A force de se raconter des histoires, on finit par les vivre. Au point d’en mourir. C’est le sens de cet essai philosophique destiné à nous faire mieux comprendre le monde dans lequel nous vivons. Le sujet est essentiel - la réalité - et l’auteur né en 1933, spécialiste de Descartes, ancien professeur à la Sorbonne, auteur d’une vingtaine d’ouvrages dont Métamorphoses de l’amour (Grasset, 2011), se distingue par la clarté de son discours sans chichi ni bla-bla. Nicolas Grimaldi rappelle d’emblée qu’on ne change pas la réalité, même en créant des fictions. Le divertissement est indispensable, mais il devient dangereux lorsqu’on finit par croire en cette fiction tout en sachant qu’elle n’est pourtant pas la réalité. C’est ainsi qu’on devient somnambule et non pas rêveur. Le rêveur ne s’oppose pas à la réalité. Il s’en échappe. Le somnambule se complaît à confondre les deux.

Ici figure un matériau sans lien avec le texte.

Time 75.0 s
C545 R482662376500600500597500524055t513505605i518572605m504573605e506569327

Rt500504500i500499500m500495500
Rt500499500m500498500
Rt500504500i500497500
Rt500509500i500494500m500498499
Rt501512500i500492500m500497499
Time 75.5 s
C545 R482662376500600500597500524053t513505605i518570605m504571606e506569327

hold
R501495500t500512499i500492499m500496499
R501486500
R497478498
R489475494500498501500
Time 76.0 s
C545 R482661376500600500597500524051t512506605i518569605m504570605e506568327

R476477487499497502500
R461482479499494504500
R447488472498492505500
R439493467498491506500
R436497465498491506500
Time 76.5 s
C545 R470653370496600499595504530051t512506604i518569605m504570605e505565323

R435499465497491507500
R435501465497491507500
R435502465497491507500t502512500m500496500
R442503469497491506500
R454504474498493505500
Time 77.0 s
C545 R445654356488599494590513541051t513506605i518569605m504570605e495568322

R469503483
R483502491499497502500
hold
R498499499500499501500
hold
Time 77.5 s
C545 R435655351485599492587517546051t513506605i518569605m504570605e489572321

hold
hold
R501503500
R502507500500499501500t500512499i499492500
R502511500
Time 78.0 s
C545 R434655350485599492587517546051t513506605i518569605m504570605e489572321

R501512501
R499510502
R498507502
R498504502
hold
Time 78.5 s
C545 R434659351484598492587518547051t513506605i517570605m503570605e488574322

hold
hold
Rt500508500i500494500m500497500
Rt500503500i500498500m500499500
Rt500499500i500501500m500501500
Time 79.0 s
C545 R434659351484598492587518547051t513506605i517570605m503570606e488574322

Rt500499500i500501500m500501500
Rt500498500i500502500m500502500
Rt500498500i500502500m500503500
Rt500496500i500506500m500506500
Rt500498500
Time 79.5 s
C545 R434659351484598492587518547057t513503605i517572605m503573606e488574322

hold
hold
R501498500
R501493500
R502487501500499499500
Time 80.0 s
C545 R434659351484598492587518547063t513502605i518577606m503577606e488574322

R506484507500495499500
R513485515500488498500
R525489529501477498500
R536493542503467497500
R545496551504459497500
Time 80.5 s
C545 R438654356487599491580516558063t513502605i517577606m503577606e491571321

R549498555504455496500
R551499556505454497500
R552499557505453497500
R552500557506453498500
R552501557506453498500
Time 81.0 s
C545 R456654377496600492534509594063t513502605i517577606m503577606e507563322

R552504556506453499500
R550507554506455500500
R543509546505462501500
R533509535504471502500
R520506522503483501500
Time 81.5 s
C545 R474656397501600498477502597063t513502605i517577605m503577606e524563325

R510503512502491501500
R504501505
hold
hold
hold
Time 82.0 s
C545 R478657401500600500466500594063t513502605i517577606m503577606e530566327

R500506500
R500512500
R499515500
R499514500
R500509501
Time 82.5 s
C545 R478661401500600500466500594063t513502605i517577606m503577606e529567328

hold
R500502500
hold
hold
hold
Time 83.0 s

Evidemment Nicolas Grimaldi en vient à traiter des idéologies, du militantisme et bien sûr du terrorisme. Il aborde ainsi l’attentat contre Charlie Hebdo et la notion de croyance avec ce paradoxe : "On feint d’y savoir ce qu’on ignore tout en feignant d’ignorer ce qu’on sait." Que devient alors dans ce contexte l’idée de blasphème ?
Avec une belle énergie, le moraliste invite à réfléchir sur l’aveuglement et la difficile question de la réalité. Car si la réalité est que Dieu n’existe pas, il faut tout de même faire avec la réalité des religions, des fidèles et des fanatiques. De même, plus légèrement, dans l’art contemporain, il s’interroge sur notre capacité à se persuader d’aimer des œuvres qu’on sait pertinemment détester. En somme, Nicolas Grimaldi tente d’élucider cette capacité hallucinatoire de la conscience, une illusion le plus souvent volontaire comme la servitude. Une manière de suspendre le réel qui conduit quelquefois aux pires cauchemars. L. L.